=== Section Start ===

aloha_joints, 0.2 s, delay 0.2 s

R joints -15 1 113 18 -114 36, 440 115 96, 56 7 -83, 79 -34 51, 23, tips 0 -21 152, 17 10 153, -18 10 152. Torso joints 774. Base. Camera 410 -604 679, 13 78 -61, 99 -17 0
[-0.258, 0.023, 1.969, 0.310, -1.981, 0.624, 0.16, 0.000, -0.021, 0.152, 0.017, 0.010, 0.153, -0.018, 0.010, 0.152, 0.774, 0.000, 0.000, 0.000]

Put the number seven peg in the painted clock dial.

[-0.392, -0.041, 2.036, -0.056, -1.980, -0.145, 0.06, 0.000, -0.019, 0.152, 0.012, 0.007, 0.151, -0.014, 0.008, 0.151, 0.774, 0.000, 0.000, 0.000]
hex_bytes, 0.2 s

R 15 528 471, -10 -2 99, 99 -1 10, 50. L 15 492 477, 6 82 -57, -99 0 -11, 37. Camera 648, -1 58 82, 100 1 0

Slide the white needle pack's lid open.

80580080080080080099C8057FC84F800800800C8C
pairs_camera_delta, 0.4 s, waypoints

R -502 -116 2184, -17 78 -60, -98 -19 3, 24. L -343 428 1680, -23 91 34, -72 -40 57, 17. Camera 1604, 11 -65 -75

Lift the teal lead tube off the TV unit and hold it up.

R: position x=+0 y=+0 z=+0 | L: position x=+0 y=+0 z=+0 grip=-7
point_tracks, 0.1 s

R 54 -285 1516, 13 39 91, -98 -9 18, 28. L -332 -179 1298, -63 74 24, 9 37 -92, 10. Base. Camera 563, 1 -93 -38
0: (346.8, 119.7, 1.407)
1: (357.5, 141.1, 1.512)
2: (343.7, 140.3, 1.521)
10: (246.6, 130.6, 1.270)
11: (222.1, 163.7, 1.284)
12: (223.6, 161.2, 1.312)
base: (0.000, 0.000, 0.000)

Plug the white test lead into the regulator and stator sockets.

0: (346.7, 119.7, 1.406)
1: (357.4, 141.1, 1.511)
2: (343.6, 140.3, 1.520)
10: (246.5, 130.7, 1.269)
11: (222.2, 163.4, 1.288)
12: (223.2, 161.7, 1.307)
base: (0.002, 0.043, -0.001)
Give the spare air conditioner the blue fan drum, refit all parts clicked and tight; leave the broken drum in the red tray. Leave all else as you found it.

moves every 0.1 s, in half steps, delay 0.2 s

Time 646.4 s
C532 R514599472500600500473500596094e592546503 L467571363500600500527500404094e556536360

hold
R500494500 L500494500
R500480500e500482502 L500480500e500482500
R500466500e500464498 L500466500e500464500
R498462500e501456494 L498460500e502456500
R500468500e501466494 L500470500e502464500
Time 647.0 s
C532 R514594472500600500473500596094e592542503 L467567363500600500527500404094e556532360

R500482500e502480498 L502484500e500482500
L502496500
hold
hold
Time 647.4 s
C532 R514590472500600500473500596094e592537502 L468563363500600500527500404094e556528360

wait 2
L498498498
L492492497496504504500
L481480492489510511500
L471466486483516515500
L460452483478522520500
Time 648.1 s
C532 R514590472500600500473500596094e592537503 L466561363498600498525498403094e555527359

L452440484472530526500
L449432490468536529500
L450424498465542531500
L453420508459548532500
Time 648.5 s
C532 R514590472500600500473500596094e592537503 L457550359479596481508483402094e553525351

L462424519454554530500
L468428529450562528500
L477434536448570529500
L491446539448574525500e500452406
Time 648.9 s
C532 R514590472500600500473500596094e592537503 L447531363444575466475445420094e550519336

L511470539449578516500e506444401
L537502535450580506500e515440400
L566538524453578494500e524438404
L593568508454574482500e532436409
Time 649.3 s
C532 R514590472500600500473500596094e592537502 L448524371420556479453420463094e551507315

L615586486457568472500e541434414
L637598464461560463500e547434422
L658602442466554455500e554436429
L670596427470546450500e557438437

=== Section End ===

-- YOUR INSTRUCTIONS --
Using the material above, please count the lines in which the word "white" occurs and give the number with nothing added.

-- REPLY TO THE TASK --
2